Esse é um sinal de uma verdade mais profunda. Quando uma sociedade passa por um trauma coletivo, as pessoas são forçadas a reavaliarem suas prioridades e seus parceiros. Problemas que pareciam remotos ou irrelevantes – como, por exemplo, passar sozinho pela velhice – de repente tornaram-se urgentes. Algumas pessoas casam, outras se divorciam, outras ainda fazem os dois repetidamente.
Os conflitos militares normalmente incentivam essas mudanças, mas os desastres naturais podem fazer o mesmo. Analisemos o terremoto que atingiu São Francisco em 1906. Um grupo de genealogistas que pesquisavam o evento observaram recentemente que o terremoto, embora tivesse devastado a cidade, gerou uma onda de casamentos no mês seguinte à medida que homens e mulheres que se conheciam nos acampamentos para refugiados se apaixonavam e se casavam imediatamente.

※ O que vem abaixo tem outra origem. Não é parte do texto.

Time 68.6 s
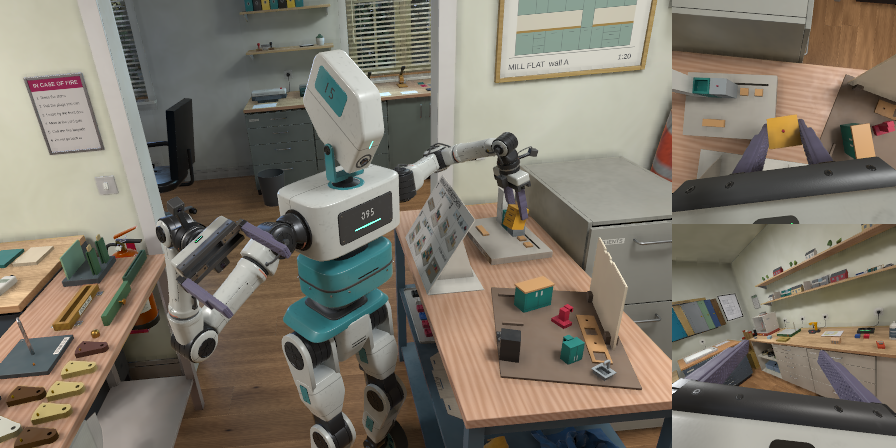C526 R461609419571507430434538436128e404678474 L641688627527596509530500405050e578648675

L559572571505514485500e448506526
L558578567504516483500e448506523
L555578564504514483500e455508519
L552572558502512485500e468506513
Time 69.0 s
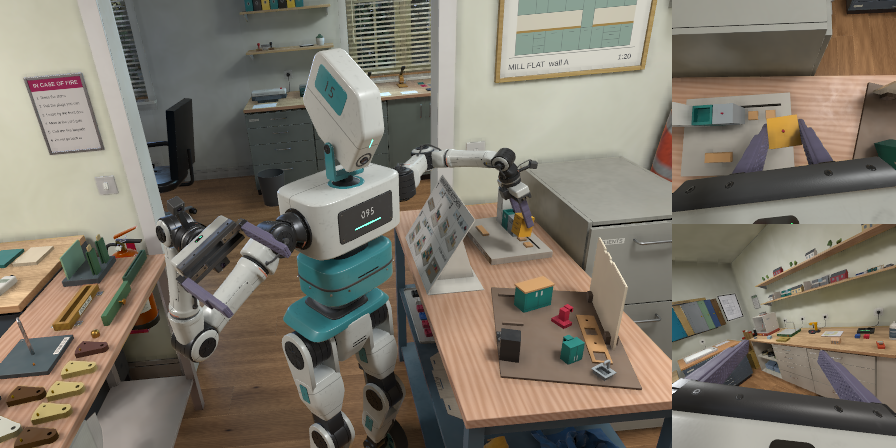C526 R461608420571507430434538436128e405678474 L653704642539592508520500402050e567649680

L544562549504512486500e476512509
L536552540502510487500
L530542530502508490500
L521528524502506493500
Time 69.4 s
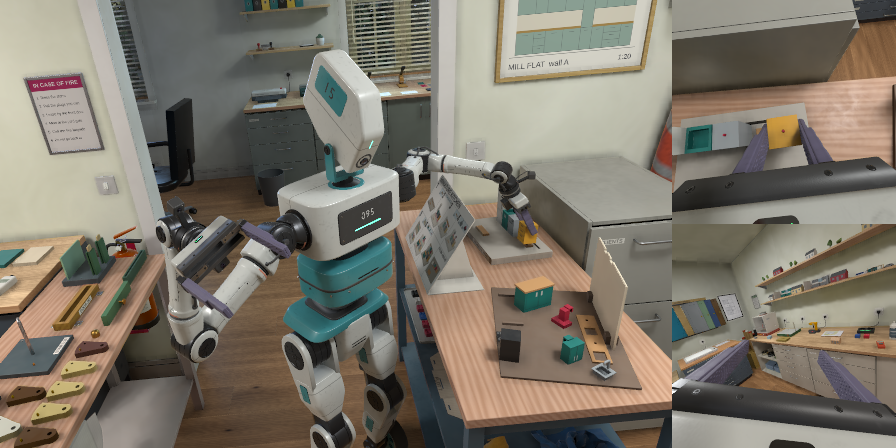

Isso pode ser confirmado pelo número de certidões de casamento emitidas em São Francisco no mês seguinte ao terremoto. Outros sinais sutis também refletem esse aumento, como os pedidos urgentes de anéis de noivado para joalheiros. Esse evento gerou uma série de justaposições surreais, como casais que iniciavam sua vida juntos em meio às ruínas e à destruição. Um jornal que comentava o ocorrido, afirmou que “as pessoas que casam por um terremoto só devem se divorciar por um cataclismo de igual ou maior intensidade”.

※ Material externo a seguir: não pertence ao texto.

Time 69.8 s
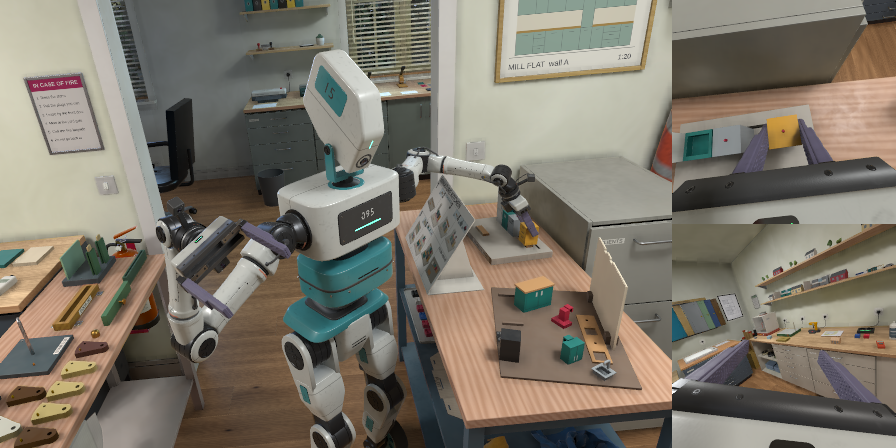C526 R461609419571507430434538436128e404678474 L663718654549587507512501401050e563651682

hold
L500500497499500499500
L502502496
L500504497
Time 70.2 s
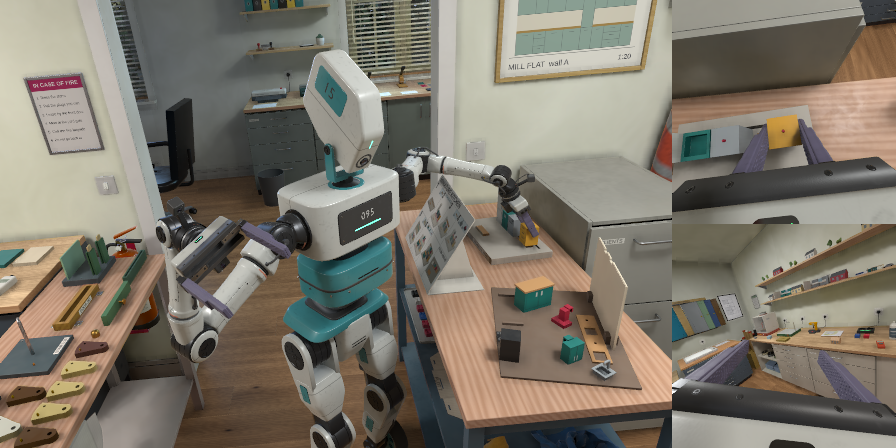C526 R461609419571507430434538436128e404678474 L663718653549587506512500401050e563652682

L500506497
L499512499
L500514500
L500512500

O mesmo padrão ocorreu durante outros desastres naturais. Embora não haja uma literatura acadêmica aprofundada sobre o tema, dois estudos intrigantes sobre os efeitos dos terremotos na China e do Furacão Hugo na Flórida constataram praticamente o mesmo: aumentos estatisticamente significativos nos casamentos e nos divórcios. No caso da Flórida, os pesquisadores mostraram de forma persuasiva como os condados do estado tachados de “áreas de desastre” apresentavam níveis muitos mais altos de matrimônios que locais que não sofreram os piores efeitos do furacão.
O que não é tão bem compreendido – mas é tão importante quanto – é a qualidade das uniões forjadas em meio a um desastre, seja ele uma crise econômica, uma guerra ou uma pandemia. O que a pouca pesquisa existente sobre o tema sugere é que os desastres criados por outros humanos – como o atentado de Oklahoma ou o 11 de setembro, por exemplo – na verdade reduz as taxas de divórcio nas áreas diretamente afetadas pela calamidade. Por outro lado, os desastres naturais parecem incentivar tanto os divórcios quanto os casamentos.
Todos esses dados sugerem que a pandemia de Covid-19 poderá ter efeitos duradouros sobre o estado civil de muitos norte-americanos. Claro que também poderá acelerar alguns divórcios, mas estes serão compensados pela enorme onda de casamentos pelo país, que já começamos a ver. E talvez esse processo gere até um baby boom que possa ajudar a reverter a redução da fertilidade no longo prazo – embora essa seja uma questão ainda em aberto.
Se esses casamentos vão durar? Essa é uma outra questão. Analisemos essa última pesquisa sobre casamentos realizada por dois economistas. Foi constatado que o dinheiro que casais gastam em alianças e na própria cerimônia era inversamente proporcional à viabilidade de longo prazo do casamento. Quanto maior a ostentação no casamento, menor a probabilidade de sua duração.
Se você for convidado para um casamento no pós-pandemia, não se preocupe se a cerimônia for simples e menos custosa. São esses casais que provavelmente sobreviverão ao tempo, não importa quais desastres estão por vir nos próximos anos.